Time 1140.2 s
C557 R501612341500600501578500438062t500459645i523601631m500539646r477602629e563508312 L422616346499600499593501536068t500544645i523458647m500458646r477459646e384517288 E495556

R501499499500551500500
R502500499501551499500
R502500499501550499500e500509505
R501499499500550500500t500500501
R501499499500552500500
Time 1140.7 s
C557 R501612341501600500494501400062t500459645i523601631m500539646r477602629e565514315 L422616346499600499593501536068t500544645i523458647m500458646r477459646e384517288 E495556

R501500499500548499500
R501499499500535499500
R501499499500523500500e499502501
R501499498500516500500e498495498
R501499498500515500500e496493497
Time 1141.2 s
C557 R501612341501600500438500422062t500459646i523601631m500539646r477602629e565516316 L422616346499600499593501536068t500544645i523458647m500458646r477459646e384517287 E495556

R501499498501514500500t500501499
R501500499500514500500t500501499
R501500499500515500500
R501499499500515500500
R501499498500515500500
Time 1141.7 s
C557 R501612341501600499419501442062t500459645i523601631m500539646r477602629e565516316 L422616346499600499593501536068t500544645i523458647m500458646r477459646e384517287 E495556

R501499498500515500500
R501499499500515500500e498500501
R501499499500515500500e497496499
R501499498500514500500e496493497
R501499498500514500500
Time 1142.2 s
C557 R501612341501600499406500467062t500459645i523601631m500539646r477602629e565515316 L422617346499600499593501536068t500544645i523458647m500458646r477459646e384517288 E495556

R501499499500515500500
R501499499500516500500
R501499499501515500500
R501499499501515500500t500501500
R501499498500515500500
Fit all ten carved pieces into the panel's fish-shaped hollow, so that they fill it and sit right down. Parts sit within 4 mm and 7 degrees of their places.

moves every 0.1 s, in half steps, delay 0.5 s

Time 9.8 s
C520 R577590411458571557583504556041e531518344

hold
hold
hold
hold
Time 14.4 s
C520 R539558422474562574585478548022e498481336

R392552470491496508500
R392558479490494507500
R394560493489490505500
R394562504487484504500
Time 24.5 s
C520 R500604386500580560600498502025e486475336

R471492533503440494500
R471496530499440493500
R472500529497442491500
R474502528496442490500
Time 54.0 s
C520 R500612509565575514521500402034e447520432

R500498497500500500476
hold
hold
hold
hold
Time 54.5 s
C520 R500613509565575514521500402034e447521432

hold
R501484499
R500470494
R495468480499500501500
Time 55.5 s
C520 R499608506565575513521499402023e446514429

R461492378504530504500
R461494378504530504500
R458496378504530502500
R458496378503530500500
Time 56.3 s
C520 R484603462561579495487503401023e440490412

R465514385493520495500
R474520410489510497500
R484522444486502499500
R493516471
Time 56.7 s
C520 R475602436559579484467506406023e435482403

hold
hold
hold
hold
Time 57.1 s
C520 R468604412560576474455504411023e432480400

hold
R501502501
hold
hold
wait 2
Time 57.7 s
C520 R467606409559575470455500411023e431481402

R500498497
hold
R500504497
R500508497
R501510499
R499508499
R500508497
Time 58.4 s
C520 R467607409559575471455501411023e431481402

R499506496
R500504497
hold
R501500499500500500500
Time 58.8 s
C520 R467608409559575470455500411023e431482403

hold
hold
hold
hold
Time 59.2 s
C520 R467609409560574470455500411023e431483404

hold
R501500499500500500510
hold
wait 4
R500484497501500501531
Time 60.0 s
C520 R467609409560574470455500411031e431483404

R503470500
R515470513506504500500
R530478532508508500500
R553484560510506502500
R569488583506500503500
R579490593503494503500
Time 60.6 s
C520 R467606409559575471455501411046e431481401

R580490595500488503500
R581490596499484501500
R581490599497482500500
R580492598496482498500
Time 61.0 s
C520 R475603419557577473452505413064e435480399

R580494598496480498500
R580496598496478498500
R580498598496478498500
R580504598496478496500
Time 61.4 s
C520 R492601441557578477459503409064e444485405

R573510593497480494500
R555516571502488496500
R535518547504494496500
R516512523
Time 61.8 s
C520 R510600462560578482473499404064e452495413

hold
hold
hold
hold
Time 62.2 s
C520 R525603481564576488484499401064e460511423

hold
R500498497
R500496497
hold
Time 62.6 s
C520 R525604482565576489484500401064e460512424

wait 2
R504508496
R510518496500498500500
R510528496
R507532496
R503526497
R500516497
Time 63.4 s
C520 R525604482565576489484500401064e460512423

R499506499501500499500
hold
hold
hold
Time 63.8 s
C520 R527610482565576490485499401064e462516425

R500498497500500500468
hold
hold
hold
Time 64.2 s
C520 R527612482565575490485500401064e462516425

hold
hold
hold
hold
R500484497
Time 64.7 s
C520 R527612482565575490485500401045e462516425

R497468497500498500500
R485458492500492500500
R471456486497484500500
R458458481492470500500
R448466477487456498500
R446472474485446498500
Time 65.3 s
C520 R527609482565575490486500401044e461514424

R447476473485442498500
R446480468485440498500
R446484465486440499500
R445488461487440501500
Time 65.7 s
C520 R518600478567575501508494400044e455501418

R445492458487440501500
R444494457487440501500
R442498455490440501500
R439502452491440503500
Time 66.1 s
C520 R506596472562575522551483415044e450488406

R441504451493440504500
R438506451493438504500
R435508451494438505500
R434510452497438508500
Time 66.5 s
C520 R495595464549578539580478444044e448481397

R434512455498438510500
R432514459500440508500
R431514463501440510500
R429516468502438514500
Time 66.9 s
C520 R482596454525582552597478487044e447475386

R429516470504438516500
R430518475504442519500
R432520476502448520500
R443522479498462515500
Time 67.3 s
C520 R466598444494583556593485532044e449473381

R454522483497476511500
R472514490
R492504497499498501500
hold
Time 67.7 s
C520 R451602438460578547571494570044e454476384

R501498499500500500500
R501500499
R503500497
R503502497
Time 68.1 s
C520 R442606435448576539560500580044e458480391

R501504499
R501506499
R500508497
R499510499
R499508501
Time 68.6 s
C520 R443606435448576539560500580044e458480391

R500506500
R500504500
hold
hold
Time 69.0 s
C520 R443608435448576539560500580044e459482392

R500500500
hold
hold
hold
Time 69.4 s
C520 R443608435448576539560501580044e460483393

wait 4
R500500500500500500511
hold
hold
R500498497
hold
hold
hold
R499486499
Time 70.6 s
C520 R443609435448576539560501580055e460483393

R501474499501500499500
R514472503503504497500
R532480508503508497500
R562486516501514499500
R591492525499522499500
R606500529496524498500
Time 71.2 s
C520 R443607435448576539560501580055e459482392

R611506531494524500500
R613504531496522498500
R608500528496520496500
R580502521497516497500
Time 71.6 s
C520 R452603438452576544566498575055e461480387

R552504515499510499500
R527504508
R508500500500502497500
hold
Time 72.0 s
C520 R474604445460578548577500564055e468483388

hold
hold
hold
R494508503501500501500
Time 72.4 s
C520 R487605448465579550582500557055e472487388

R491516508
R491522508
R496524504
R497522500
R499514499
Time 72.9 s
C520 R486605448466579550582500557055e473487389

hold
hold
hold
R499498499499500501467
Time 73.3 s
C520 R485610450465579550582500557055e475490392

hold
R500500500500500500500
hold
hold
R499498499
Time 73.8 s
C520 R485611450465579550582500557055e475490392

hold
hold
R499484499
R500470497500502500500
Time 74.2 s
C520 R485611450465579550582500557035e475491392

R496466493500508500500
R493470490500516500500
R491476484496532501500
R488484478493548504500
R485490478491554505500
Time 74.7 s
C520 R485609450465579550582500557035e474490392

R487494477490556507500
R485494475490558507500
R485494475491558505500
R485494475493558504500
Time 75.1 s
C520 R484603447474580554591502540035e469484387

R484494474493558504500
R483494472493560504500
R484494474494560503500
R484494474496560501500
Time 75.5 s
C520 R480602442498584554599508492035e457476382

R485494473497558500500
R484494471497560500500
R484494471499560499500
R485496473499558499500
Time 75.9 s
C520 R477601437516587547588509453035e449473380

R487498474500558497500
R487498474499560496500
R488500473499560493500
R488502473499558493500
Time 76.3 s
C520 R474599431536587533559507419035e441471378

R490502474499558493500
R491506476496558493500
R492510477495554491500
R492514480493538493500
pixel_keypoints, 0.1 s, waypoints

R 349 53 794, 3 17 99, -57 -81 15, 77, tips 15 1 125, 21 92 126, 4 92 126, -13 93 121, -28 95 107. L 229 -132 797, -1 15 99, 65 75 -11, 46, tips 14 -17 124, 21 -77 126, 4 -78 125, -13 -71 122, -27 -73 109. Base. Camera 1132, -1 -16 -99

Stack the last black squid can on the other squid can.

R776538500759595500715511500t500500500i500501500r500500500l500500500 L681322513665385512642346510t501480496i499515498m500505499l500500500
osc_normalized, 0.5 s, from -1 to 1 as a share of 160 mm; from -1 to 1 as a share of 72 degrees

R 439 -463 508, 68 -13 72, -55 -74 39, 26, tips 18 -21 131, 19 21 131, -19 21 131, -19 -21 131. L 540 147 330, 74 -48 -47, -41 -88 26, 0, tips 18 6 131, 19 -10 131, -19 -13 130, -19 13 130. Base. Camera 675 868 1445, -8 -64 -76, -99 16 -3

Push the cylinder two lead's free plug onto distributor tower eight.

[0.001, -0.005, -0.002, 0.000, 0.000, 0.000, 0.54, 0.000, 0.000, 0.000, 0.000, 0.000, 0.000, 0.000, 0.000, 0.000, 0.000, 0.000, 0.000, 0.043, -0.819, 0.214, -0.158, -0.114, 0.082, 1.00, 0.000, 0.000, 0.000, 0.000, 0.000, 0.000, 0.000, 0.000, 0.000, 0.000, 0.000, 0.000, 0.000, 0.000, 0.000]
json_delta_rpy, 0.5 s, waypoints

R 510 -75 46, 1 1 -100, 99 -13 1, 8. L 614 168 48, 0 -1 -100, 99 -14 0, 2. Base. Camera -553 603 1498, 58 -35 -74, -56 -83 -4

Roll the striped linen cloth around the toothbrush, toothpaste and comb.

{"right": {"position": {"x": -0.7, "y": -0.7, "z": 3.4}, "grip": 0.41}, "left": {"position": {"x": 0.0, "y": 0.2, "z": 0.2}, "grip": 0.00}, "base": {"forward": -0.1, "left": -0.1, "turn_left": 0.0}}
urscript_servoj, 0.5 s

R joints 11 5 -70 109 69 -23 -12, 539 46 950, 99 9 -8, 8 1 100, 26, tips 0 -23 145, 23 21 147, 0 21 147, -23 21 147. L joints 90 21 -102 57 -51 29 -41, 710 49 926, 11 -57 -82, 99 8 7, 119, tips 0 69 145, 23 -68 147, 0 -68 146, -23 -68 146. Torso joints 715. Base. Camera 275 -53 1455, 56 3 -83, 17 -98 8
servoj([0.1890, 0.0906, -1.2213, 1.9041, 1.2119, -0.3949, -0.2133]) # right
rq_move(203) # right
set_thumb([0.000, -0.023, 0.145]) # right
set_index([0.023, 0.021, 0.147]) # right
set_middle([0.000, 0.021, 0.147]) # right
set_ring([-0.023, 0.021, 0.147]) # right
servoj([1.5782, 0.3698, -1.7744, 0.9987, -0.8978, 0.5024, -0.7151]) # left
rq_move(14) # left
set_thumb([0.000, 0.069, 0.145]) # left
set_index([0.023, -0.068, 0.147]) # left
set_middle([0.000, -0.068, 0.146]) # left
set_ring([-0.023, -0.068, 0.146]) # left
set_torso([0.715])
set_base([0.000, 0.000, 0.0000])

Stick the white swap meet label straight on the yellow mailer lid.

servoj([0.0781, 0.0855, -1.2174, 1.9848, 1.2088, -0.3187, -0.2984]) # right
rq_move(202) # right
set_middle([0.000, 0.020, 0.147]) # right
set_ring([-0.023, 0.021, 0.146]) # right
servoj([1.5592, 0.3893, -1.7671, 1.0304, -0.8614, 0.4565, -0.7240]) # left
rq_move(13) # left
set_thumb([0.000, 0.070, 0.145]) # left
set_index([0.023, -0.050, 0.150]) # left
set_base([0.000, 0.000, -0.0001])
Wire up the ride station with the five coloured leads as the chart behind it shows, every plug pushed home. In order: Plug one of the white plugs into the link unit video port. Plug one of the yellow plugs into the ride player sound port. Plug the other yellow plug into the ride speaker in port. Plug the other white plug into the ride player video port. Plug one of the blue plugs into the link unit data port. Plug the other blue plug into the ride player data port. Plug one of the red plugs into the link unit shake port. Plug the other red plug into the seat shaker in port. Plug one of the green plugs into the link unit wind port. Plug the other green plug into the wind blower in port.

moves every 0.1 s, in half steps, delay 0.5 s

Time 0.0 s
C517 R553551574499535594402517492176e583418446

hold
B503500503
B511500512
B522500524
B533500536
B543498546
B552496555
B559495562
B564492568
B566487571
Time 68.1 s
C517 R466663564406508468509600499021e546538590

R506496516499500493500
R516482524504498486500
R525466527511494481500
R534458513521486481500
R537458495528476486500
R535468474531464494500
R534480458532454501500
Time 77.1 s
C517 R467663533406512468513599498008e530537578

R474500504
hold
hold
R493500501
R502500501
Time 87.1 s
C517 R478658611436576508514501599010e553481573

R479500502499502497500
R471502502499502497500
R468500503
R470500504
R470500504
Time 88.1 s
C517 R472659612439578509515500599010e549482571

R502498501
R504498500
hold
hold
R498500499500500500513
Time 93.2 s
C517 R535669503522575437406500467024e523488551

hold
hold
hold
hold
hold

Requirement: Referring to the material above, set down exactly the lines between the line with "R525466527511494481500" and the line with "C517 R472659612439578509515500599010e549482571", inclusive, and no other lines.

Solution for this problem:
R525466527511494481500
R534458513521486481500
R537458495528476486500
R535468474531464494500
R534480458532454501500
Time 77.1 s
C517 R467663533406512468513599498008e530537578

R474500504
hold
hold
R493500501
R502500501
Time 87.1 s
C517 R478658611436576508514501599010e553481573

R479500502499502497500
R471502502499502497500
R468500503
R470500504
R470500504
Time 88.1 s
C517 R472659612439578509515500599010e549482571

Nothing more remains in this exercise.